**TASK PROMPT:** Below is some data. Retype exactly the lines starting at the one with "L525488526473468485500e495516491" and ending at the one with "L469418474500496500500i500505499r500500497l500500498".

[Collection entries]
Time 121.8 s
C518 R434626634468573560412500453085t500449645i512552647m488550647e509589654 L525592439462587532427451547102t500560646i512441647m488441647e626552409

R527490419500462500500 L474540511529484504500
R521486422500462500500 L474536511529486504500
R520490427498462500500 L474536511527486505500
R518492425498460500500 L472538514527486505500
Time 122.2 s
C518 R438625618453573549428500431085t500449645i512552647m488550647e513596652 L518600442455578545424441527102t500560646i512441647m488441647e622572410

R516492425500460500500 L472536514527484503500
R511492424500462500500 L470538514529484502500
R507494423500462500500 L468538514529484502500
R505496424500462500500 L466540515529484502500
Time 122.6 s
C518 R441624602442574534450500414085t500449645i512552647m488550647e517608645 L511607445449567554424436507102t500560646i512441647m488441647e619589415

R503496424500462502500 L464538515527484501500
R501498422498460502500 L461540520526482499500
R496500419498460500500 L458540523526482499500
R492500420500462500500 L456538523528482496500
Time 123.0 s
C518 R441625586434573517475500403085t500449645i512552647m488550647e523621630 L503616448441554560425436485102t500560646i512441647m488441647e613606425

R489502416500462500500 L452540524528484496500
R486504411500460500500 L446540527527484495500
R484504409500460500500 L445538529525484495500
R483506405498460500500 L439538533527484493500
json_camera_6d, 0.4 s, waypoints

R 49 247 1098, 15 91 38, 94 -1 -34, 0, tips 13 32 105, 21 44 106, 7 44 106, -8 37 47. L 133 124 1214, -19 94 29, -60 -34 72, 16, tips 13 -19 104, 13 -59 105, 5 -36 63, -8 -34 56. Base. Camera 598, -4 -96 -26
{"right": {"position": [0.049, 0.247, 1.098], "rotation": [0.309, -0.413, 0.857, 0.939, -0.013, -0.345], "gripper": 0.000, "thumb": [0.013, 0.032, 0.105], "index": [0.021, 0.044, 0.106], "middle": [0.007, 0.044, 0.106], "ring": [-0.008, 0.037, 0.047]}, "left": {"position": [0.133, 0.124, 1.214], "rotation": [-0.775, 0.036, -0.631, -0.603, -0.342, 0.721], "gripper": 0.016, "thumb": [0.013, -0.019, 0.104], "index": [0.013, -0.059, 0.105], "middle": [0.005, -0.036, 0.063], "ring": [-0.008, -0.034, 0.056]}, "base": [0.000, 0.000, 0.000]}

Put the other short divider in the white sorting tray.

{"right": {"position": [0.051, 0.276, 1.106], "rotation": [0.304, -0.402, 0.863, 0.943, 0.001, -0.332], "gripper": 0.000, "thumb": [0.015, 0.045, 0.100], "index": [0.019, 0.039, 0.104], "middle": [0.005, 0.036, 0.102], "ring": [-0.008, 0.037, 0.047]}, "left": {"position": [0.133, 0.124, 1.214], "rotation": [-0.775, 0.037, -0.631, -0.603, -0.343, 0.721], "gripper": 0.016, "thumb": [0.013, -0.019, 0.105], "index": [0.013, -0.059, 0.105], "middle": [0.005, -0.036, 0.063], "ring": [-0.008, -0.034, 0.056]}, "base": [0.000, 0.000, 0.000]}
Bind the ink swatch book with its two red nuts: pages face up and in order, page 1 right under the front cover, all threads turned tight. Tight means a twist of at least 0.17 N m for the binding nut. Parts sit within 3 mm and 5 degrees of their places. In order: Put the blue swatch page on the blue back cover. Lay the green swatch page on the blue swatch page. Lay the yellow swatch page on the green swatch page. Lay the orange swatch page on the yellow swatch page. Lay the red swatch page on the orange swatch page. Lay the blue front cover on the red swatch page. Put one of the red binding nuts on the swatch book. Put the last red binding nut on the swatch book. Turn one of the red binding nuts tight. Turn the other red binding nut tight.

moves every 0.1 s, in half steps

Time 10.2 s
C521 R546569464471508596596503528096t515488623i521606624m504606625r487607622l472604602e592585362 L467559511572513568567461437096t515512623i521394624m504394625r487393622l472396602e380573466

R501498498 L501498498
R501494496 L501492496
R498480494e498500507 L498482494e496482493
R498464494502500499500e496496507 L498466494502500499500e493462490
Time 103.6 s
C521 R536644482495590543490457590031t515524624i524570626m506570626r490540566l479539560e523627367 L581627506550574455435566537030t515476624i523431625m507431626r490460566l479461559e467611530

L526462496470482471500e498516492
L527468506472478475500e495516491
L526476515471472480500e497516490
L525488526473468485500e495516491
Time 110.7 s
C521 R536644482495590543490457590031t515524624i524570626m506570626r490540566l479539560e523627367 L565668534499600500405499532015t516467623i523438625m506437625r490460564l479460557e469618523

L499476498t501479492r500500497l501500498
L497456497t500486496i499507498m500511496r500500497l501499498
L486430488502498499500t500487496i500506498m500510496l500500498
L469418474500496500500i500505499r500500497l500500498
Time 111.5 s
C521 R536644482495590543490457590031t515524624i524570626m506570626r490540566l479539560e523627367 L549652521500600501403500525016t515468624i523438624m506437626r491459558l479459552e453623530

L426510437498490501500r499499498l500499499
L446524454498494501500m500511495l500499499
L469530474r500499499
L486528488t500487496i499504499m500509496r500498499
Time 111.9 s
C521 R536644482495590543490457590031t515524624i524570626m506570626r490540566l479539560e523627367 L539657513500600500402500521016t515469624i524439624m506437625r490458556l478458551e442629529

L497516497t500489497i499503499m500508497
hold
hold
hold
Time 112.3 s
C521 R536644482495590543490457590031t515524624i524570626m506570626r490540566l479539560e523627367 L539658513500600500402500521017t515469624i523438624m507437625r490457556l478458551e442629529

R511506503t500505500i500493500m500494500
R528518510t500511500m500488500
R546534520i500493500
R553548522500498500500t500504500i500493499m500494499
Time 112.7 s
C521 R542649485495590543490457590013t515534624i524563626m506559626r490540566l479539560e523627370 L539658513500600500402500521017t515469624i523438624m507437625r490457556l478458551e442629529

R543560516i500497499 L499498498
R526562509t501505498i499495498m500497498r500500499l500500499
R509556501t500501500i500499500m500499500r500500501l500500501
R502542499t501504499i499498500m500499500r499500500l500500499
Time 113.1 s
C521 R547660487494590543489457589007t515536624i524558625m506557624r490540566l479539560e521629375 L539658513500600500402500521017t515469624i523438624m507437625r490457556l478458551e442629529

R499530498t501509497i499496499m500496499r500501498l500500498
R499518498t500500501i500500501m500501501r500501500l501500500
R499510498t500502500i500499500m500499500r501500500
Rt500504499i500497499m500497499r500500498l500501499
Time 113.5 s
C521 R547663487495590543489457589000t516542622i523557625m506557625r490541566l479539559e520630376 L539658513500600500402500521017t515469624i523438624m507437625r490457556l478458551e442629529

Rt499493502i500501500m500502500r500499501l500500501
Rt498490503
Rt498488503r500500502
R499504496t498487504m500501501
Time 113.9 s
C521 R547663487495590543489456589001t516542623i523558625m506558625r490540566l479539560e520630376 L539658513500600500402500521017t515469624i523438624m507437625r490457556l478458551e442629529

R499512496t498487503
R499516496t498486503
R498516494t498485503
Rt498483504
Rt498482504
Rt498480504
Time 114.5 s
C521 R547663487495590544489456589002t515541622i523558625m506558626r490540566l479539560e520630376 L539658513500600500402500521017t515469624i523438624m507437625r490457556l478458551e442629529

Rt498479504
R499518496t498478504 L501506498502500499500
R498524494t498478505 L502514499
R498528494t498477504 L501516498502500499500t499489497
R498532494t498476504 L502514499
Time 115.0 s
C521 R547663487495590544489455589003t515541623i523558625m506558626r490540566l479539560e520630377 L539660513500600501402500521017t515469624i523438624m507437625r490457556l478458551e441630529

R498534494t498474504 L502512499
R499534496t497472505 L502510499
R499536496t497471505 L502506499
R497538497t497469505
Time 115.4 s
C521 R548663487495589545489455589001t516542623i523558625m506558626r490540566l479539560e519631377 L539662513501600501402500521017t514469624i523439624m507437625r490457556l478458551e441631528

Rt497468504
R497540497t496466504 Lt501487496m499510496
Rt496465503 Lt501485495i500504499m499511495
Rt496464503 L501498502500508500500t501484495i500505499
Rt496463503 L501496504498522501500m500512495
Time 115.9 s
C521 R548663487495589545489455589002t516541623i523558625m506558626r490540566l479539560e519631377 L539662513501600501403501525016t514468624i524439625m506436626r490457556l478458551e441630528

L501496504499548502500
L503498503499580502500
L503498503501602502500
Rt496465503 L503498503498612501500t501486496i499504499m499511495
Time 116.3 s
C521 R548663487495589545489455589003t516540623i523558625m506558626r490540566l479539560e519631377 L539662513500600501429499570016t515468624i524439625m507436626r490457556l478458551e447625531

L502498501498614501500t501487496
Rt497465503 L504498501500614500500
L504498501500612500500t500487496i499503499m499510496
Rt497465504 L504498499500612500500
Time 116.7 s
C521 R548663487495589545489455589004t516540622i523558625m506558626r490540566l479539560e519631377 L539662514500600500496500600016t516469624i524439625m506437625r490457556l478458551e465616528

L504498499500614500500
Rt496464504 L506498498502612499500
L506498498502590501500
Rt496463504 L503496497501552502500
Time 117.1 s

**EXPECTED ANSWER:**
L525488526473468485500e495516491
Time 110.7 s
C521 R536644482495590543490457590031t515524624i524570626m506570626r490540566l479539560e523627367 L565668534499600500405499532015t516467623i523438625m506437625r490460564l479460557e469618523

L499476498t501479492r500500497l501500498
L497456497t500486496i499507498m500511496r500500497l501499498
L486430488502498499500t500487496i500506498m500510496l500500498
L469418474500496500500i500505499r500500497l500500498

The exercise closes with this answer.